Konten hanyalah salah satu wujud dari produk industri kreatif yang memiliki banyak ragam. Indonesia sendiri disebut-sebut sebagai negara terbesar ketiga di industri kreatif dunia, setelah Amerika Serikat dan Korea Selatan.
Dari sisi pelaku bisnis industri kreatif, tercatat jumlanya sudah mencapai delapan juta. Maka boleh dibilang, kontribusi industri ini sudah cukup besar dalam hal penyediaan lapangan kerja. Tapi, kesadaran di lingkup industri hal memberikan perlindungan produk dari plagiasi masih terhitung lemah.
Itulah sebabnya, Menteri Pariwisata dan Ekonomi Kreatif (Parekraf) Sandiaga Uno berulangkali mengingatkan para pemangku kepentingan di sektor tersebut agar memperhatikan masalah Hak Kekayaan Intelektual (HaKI). Walau begitu, Menteri Sandiaga menyebut, sedikitnya ada tiga dari 17 subsektor ekonomi kreatif yang patut dibanggakan, karena sudah memberikan sumbangan besar bagi PDB.
Subsektor itu adalah fesyen, kuliner, dan kriya. Kuliner yang menduduki peringkat pertama dengan perolehan terbesar, yakni sebesar 41 persen. Lalu ada fesyen yang kontribusinya sebesar 17 persen dan kriya sebesar 14,9 persen.
Sementara itu bila dibedah lebih jauh lagi, tiga teratas untuk produk wisata dan ekonomi kreatif yang sekarang menjadi primadona wisatawan, antara lain, nature (wisata alam), active lifestyle (aktivitas keseharian), dan kuliner.
Melihat angka-angka peluang tersebut, Menko Perekonomian Airlangga Hartarto menegaskan, pemerintah perlu serius menggarap industri kreatif di Indonesia. Pelaku usaha tentunya lebih memahami dinamika yang terjadi di lapangan, sehingga kelak pemerintah akan lebih berperan sebagai fasilitator dan pemungkin (enabler) bagi terciptanya ekosistem yang kondusif.
“Pemerintah akan mendukung, apalagi hal ini juga terkait dengan pengembangan SDM dan sesuai dengan momentum digitalisasi,” ujarnya dalam satu kesempatan.

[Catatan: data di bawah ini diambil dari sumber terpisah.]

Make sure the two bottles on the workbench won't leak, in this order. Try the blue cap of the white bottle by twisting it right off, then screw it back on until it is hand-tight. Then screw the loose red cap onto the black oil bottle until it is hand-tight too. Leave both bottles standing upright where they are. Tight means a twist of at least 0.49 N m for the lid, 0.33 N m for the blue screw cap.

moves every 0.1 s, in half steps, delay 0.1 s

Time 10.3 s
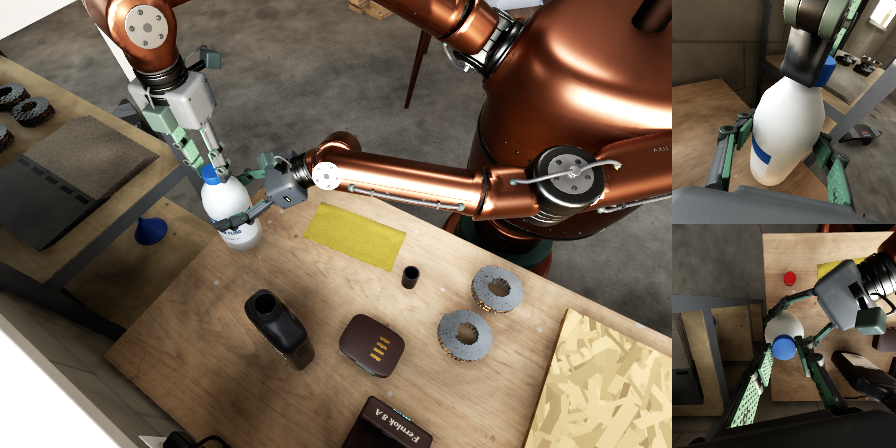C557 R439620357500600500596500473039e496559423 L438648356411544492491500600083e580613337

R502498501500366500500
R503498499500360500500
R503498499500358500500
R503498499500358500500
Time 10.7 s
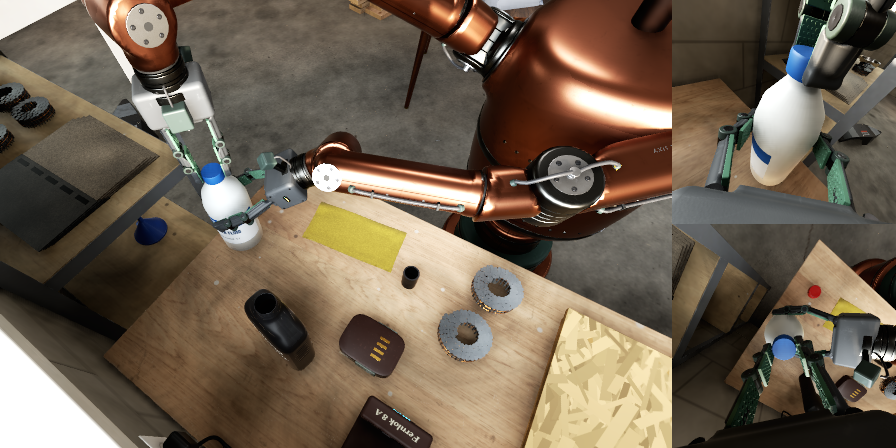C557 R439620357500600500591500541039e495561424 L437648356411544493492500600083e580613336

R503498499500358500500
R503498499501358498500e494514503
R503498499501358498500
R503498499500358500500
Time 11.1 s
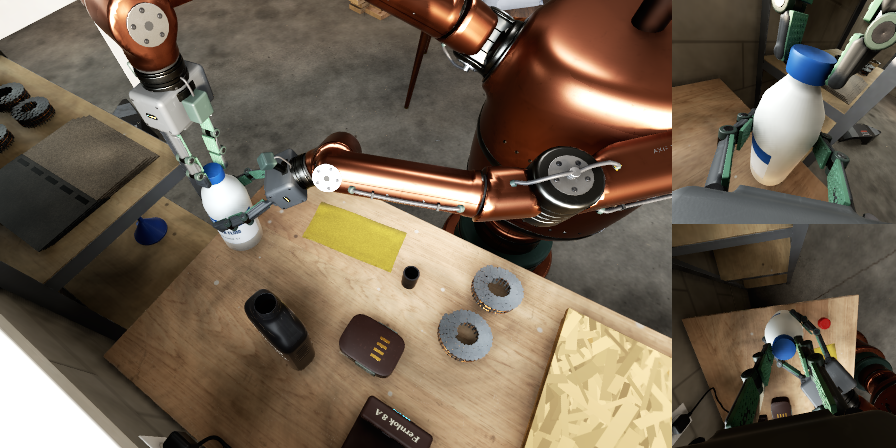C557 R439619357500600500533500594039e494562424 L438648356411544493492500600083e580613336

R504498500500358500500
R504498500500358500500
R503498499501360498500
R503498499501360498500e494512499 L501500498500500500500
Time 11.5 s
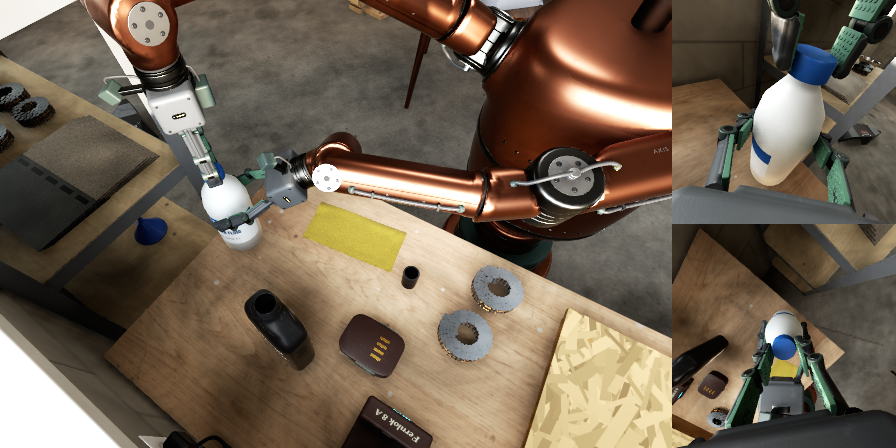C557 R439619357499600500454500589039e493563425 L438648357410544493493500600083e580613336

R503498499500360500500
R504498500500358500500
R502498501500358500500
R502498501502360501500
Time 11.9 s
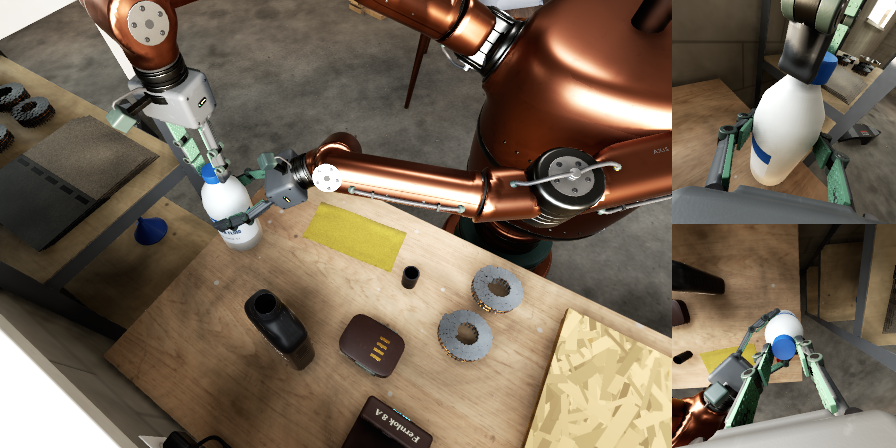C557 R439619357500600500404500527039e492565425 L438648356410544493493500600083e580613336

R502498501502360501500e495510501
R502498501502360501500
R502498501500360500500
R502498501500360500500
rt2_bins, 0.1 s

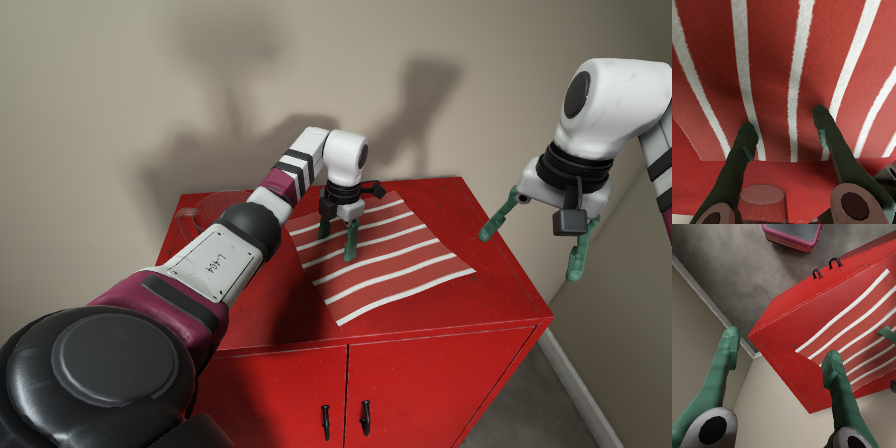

Harus diakui, industri kreatif telah berkembang dengan pesat. Dalam rangka mendorong terus berkembangnya industri itulah, pemerintah belum lama ini menerbitkan Peraturan Pemerintah (PP) nomor 24 tahun 2022 tentang Ekonomi Kreatif, tepatnya pada 12 Juli 2022.
PP yang diteken Presiden Joko Widodo itu tentu memberi harapan kepada pelaku ekonomi kreatif untuk mendapatkan kemudahan pembiayaan atau kredit dari lembaga keuangan. Sebab melalui PP itu juga, pemerintah berencana memberikan insentif kepada pelaku ekonomi kreatif agar dapat mengakses pembiayaan dari jasa keuangan.
Melalui peraturan itu, perbankan bisa memberikan pembiayaan kepada calon debitur yang memiliki agunan berupa kekayaan intelektual atau intellectual property (IP). Hanya saja, para pelaku ekonomi kreatif harus bersabar. Mengingat, perbankan masih menunggu aturan teknis dan turunan dari PP tersebut.
Di sisi lain, Otoritas Jasa Keuangan (OJK) masih mengkaji potensi prospek dan kelayakan HaKI menjadi jaminan kredit ke bank. Mengomentari rencana itu, Kepala Eksekutif Pengawas Perbankan OJK Dian Ediana Rae mengatakan, hal itu masih dalam kajian OJK, khususnya terkait masalah valuasi, ketersediaan secondary market, apraisal untuk likuidasi HAKI, dan infrastruktur hukum eksekusi HAKI.
Saat ini, ekosistem HaKI di pasar sekunder masih belum cukup kuat dan mekanisme penentuan valuasi sebuah HaKI masih terbatas. Sedangkan bank harus mengetahui berapa nilai dari barang jaminan kredit. "Sehingga memang dibutuhkan peran pemerintah dan pihak terkait untuk membahas isu tersebut," ujarnya, Senin, (25/7/2022).
Kegiatan pemberian kredit sepenuhnya merupakan kewenangan bank berdasarkan hasil penilaian terhadap calon debitur. Adapun, agunan atau jaminan dalam penyediaan dana, baik berupa kredit atau pembiayaan bersifat opsional, tergatung dari risk appetite bank.
Sekretaris Bank BNI Mucharom menjelaskan, secara prinsip BNI mendukung PP 24/2022. Pasalnya potensi masyarakat untuk mendapatkan sumber funding semakin terbuka. Peran perbankan sebagai lembaga intermediasi juga semakin luas.
"Kami akan menyesuaikan peraturan internal untuk mengakomodir beleid tersebut. Tantangannya, adalah penggunaan sertifikat HaKI sebagai jaminan adalah pada mekanisme jaminan HaKI, karena belum diatur secara eksplisit dari regulasi,” ujarnya.